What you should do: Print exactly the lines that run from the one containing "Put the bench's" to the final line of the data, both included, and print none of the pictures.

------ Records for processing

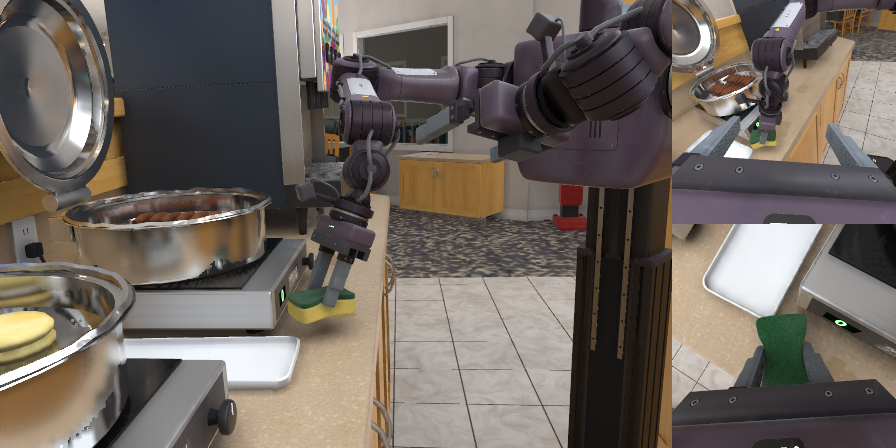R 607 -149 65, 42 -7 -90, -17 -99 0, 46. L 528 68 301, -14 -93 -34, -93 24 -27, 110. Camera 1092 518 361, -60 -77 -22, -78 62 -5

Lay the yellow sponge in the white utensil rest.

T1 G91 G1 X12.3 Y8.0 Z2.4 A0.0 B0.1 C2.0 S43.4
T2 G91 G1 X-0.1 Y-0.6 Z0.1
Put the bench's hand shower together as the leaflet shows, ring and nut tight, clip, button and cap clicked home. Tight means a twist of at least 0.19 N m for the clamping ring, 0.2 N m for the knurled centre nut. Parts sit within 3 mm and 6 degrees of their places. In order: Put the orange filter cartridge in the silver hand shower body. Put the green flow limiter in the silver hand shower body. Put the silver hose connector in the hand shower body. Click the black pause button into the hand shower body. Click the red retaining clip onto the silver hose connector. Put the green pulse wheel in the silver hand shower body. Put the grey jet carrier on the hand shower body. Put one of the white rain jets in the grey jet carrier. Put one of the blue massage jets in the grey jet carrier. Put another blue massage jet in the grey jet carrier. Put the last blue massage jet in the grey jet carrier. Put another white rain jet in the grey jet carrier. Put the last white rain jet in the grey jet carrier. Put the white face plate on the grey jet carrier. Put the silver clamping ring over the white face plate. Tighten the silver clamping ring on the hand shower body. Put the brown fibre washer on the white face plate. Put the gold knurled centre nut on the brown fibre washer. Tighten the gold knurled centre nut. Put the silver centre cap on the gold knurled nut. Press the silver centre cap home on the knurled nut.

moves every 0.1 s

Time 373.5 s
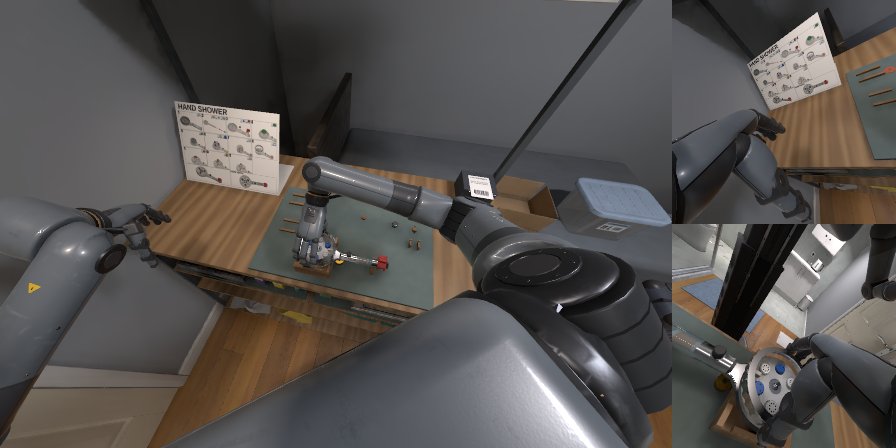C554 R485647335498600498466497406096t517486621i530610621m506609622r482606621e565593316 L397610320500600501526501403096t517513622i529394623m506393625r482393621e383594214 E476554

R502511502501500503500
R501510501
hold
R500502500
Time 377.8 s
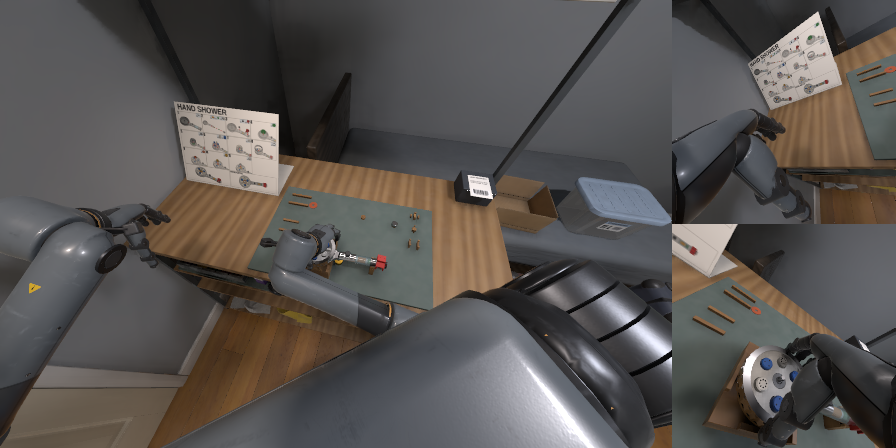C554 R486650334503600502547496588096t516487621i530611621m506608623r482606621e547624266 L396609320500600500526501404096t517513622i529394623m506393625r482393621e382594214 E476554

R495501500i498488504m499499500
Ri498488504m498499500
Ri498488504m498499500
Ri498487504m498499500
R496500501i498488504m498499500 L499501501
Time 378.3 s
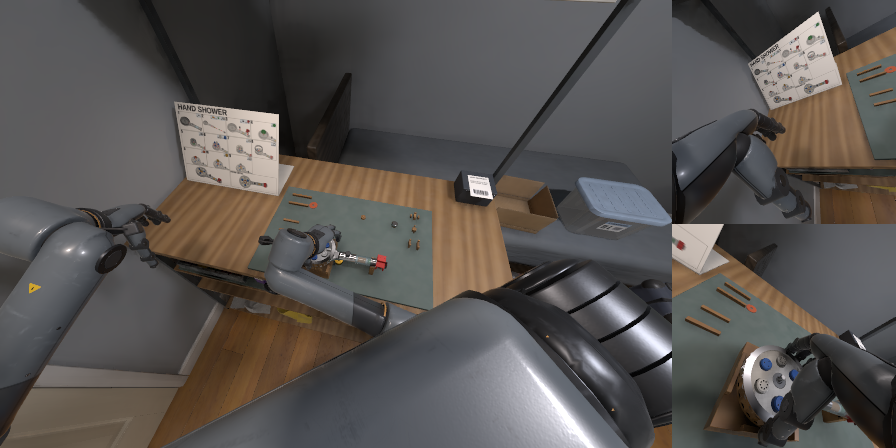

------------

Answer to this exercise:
Put the bench's hand shower together as the leaflet shows, ring and nut tight, clip, button and cap clicked home. Tight means a twist of at least 0.19 N m for the clamping ring, 0.2 N m for the knurled centre nut. Parts sit within 3 mm and 6 degrees of their places. In order: Put the orange filter cartridge in the silver hand shower body. Put the green flow limiter in the silver hand shower body. Put the silver hose connector in the hand shower body. Click the black pause button into the hand shower body. Click the red retaining clip onto the silver hose connector. Put the green pulse wheel in the silver hand shower body. Put the grey jet carrier on the hand shower body. Put one of the white rain jets in the grey jet carrier. Put one of the blue massage jets in the grey jet carrier. Put another blue massage jet in the grey jet carrier. Put the last blue massage jet in the grey jet carrier. Put another white rain jet in the grey jet carrier. Put the last white rain jet in the grey jet carrier. Put the white face plate on the grey jet carrier. Put the silver clamping ring over the white face plate. Tighten the silver clamping ring on the hand shower body. Put the brown fibre washer on the white face plate. Put the gold knurled centre nut on the brown fibre washer. Tighten the gold knurled centre nut. Put the silver centre cap on the gold knurled nut. Press the silver centre cap home on the knurled nut.

moves every 0.1 s

Time 373.5 s
C554 R485647335498600498466497406096t517486621i530610621m506609622r482606621e565593316 L397610320500600501526501403096t517513622i529394623m506393625r482393621e383594214 E476554

R502511502501500503500
R501510501
hold
R500502500
Time 377.8 s
C554 R486650334503600502547496588096t516487621i530611621m506608623r482606621e547624266 L396609320500600500526501404096t517513622i529394623m506393625r482393621e382594214 E476554

R495501500i498488504m499499500
Ri498488504m498499500
Ri498488504m498499500
Ri498487504m498499500
R496500501i498488504m498499500 L499501501
Time 378.3 s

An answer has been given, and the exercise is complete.